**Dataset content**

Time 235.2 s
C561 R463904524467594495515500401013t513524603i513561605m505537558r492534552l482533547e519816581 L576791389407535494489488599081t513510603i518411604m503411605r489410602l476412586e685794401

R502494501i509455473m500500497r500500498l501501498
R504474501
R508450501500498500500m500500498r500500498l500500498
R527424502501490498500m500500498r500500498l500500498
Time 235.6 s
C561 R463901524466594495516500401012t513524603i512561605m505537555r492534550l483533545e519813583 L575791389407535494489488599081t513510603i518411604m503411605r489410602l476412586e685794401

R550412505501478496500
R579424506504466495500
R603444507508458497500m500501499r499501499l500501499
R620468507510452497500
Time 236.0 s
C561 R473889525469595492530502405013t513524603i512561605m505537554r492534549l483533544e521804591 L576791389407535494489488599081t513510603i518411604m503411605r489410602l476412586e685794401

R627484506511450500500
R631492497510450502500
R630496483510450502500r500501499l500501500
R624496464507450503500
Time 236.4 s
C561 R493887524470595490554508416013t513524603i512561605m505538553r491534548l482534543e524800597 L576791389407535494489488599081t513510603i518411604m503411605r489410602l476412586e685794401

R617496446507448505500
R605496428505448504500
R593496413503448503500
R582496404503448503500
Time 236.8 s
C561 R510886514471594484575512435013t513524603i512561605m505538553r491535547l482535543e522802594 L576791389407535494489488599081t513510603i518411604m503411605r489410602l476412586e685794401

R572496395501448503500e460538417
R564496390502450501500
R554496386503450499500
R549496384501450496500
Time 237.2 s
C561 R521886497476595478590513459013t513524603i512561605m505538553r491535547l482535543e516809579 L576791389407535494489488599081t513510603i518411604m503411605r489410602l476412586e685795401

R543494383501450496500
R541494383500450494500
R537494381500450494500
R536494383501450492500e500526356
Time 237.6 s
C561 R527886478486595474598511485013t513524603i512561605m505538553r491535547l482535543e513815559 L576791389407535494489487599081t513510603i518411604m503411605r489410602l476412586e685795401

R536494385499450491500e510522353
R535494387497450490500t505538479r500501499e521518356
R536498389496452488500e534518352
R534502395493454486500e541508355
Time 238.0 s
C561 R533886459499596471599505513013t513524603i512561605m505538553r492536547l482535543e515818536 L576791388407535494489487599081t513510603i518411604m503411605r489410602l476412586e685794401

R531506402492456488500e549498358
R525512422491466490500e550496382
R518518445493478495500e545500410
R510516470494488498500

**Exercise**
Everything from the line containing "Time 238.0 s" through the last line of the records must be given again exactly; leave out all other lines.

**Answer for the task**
Time 238.0 s
C561 R533886459499596471599505513013t513524603i512561605m505538553r492536547l482535543e515818536 L576791388407535494489487599081t513510603i518411604m503411605r489410602l476412586e685794401

R531506402492456488500e549498358
R525512422491466490500e550496382
R518518445493478495500e545500410
R510516470494488498500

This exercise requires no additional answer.